Phase 2a: Non-Hindi Translation
A multi-step pipeline for languages which need more control over text translation & audio.
- Audio Extraction: FFmpeg extracts the audio track from the uploaded video or link.
- Transcription: ElevenLabs STT (Speech-to-Text) generates the original transcript.
- Translation: Bhashini API translates the text segments.
- HITL 1 (Human-In-The-Loop): The pipeline pauses, allowing the user to review and edit the translated segments via the UI.
- Speech Generation: Upon approval, ElevenLabs TTS (Text-to-Speech) synthesizes the new localized audio track.
Phase 2b: Hindi Direct Dubbing
A straightforward workflow that uses the ElevenLabs Dubbing API to handle end-to-end dubbing directly from the source video.
Phase 3: On-Screen Text Localization
Once the translated audio track or muxed video is created, the pipeline triggers the onscreen text localization process:
- Text Recognition (OCR): Google Video Intelligence API extracts text directly from the video frames with verbose response metadata.
- Translation: Bhashini translates the extracted OCR text.
- Subtitle Generation: The system automatically formats the translations into a VTT subtitle file.
- HITL 2 (Human-In-The-Loop): The pipeline pauses for a final user review of the translated on-screen text.
Phase 4: Final Media Synthesis
Triggered by the final HITL review, FFmpeg then collects info from childtable & permanently overlays the translated text (using filter script file) into the video frames and muxes the final video to produce the Final Localized Video.
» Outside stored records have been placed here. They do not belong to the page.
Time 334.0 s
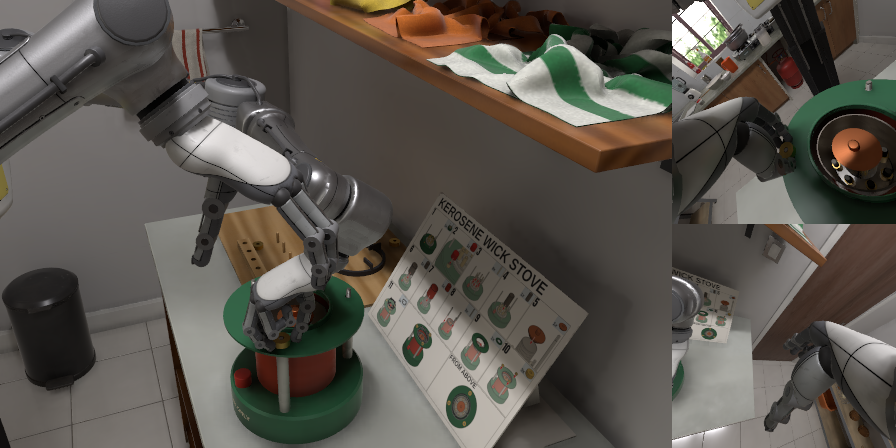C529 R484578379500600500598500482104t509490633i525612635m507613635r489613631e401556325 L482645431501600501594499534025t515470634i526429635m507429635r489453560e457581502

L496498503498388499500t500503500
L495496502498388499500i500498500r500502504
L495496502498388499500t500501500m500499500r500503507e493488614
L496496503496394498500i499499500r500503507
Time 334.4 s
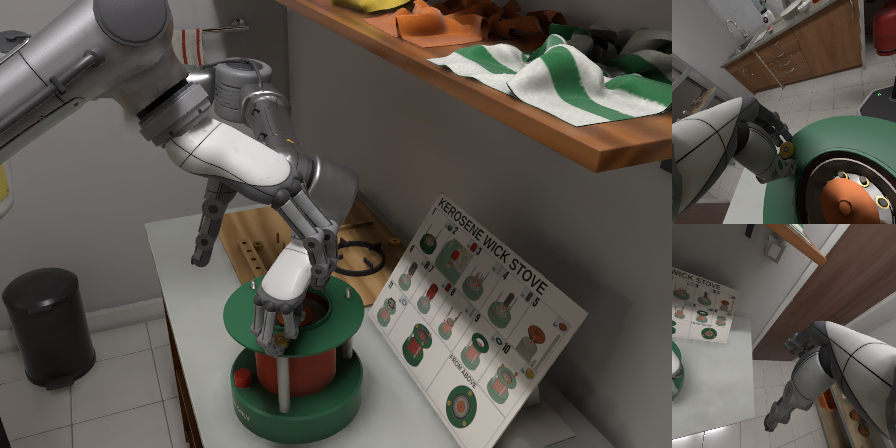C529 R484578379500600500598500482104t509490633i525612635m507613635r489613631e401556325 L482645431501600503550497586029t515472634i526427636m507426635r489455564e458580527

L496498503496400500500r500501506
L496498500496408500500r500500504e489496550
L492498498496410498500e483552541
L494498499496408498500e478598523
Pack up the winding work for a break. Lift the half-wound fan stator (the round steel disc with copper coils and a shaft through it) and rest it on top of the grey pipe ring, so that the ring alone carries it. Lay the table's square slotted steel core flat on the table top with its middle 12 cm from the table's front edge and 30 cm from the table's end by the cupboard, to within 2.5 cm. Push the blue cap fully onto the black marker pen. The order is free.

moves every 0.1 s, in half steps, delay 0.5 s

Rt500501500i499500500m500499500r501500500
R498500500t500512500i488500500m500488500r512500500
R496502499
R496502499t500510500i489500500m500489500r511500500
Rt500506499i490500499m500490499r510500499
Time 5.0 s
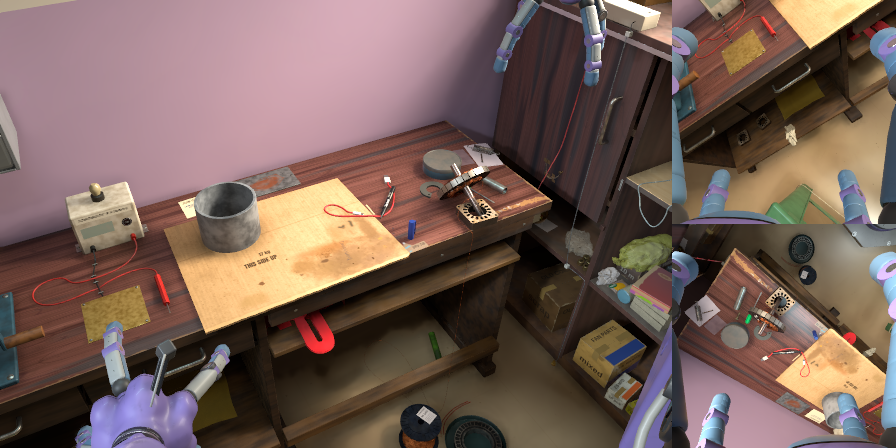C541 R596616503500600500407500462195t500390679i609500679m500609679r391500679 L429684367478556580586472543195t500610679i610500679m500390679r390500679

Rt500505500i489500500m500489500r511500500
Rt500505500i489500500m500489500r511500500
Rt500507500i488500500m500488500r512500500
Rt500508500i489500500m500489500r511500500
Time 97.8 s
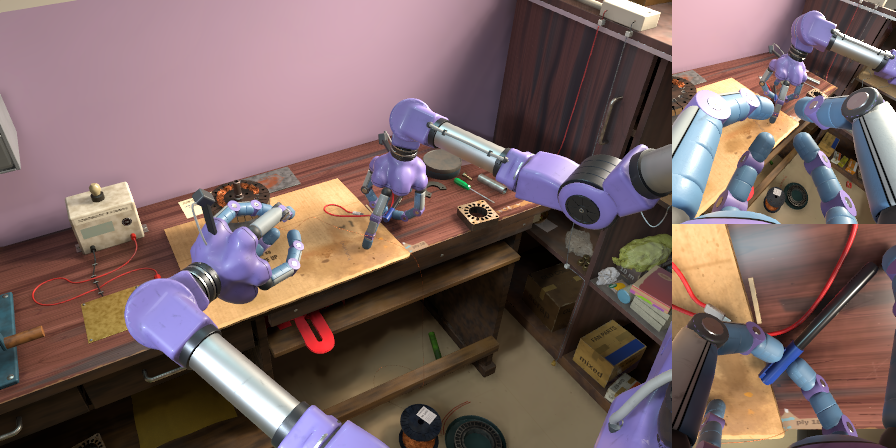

2.1.2 Queue Processing Flow

This diagram illustrates the queueing & processing flow of a record created in this video localization pipeline. The following highlights the lifecycle of this flow:

Upload Phase
The process begins when a user uploads a video or link. This creates a Video Info record in database. The uploaded video file is stored under public/files/original/ directory.
Background Job Queues
Once the localization process is initiated, a chain of background jobs are triggered sequentially. Managed by Frappe's queues, this allows multiple video records to be processed concurrently as each record waits in a queue with designated functionality. The pipeline is segmented as specialized task queues like audio extraction, speech translation, ocr, etc. Each subsequent function is enqueued only after the successful completion of the preceding step.
Completion/Processing Phase
As background workers execute these tasks, they continuously update a single Processed Video Info record with status & progress. During this automated flow, it includes HITL phases for review which then trigger to start subsequent functions within queues. As stages conclude, resulting files are stored to public/files/processed directory.

2.2 Tech Stack

Frappe is a low-code web framework which handles server, client-side, database and other configurations altogether.
Frontend: Javascript (custom client scripts)
Backend: Python
Database: MariaDB (MySQL)
AI Model Providers: Bhashini & ElevenLabs
Infrastructure: Google Cloud Platform (GCP)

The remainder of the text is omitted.